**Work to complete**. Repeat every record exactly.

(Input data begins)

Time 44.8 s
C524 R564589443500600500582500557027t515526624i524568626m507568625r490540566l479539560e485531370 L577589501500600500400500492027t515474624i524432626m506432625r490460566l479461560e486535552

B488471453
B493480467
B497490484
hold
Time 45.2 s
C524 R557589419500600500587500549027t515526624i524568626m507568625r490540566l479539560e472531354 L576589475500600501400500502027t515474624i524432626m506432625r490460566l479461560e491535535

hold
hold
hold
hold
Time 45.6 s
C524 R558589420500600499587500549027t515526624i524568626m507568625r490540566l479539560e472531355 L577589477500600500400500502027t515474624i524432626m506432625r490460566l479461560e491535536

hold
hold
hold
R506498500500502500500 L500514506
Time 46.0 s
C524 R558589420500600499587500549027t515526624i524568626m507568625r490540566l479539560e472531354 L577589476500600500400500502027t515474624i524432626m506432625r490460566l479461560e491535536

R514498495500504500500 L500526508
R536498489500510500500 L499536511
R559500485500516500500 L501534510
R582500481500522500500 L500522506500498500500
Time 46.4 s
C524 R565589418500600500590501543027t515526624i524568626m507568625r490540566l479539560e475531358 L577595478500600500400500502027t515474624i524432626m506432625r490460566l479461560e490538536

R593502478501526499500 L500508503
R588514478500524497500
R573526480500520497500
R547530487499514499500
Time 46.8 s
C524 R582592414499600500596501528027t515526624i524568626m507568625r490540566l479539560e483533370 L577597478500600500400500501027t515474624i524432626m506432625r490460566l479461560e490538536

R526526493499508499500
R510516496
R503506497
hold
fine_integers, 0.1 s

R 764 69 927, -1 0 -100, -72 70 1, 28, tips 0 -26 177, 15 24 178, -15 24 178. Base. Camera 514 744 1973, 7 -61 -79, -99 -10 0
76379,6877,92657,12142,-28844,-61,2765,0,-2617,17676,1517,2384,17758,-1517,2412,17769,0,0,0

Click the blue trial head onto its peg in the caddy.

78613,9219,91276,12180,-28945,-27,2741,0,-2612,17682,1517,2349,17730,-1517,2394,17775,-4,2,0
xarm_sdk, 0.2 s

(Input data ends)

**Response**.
Time 44.8 s
C524 R564589443500600500582500557027t515526624i524568626m507568625r490540566l479539560e485531370 L577589501500600500400500492027t515474624i524432626m506432625r490460566l479461560e486535552

B488471453
B493480467
B497490484
hold
Time 45.2 s
C524 R557589419500600500587500549027t515526624i524568626m507568625r490540566l479539560e472531354 L576589475500600501400500502027t515474624i524432626m506432625r490460566l479461560e491535535

hold
hold
hold
hold
Time 45.6 s
C524 R558589420500600499587500549027t515526624i524568626m507568625r490540566l479539560e472531355 L577589477500600500400500502027t515474624i524432626m506432625r490460566l479461560e491535536

hold
hold
hold
R506498500500502500500 L500514506
Time 46.0 s
C524 R558589420500600499587500549027t515526624i524568626m507568625r490540566l479539560e472531354 L577589476500600500400500502027t515474624i524432626m506432625r490460566l479461560e491535536

R514498495500504500500 L500526508
R536498489500510500500 L499536511
R559500485500516500500 L501534510
R582500481500522500500 L500522506500498500500
Time 46.4 s
C524 R565589418500600500590501543027t515526624i524568626m507568625r490540566l479539560e475531358 L577595478500600500400500502027t515474624i524432626m506432625r490460566l479461560e490538536

R593502478501526499500 L500508503
R588514478500524497500
R573526480500520497500
R547530487499514499500
Time 46.8 s
C524 R582592414499600500596501528027t515526624i524568626m507568625r490540566l479539560e483533370 L577597478500600500400500501027t515474624i524432626m506432625r490460566l479461560e490538536

R526526493499508499500
R510516496
R503506497
hold
fine_integers, 0.1 s

R 764 69 927, -1 0 -100, -72 70 1, 28, tips 0 -26 177, 15 24 178, -15 24 178. Base. Camera 514 744 1973, 7 -61 -79, -99 -10 0
76379,6877,92657,12142,-28844,-61,2765,0,-2617,17676,1517,2384,17758,-1517,2412,17769,0,0,0

Click the blue trial head onto its peg in the caddy.

78613,9219,91276,12180,-28945,-27,2741,0,-2612,17682,1517,2349,17730,-1517,2394,17775,-4,2,0
xarm_sdk, 0.2 s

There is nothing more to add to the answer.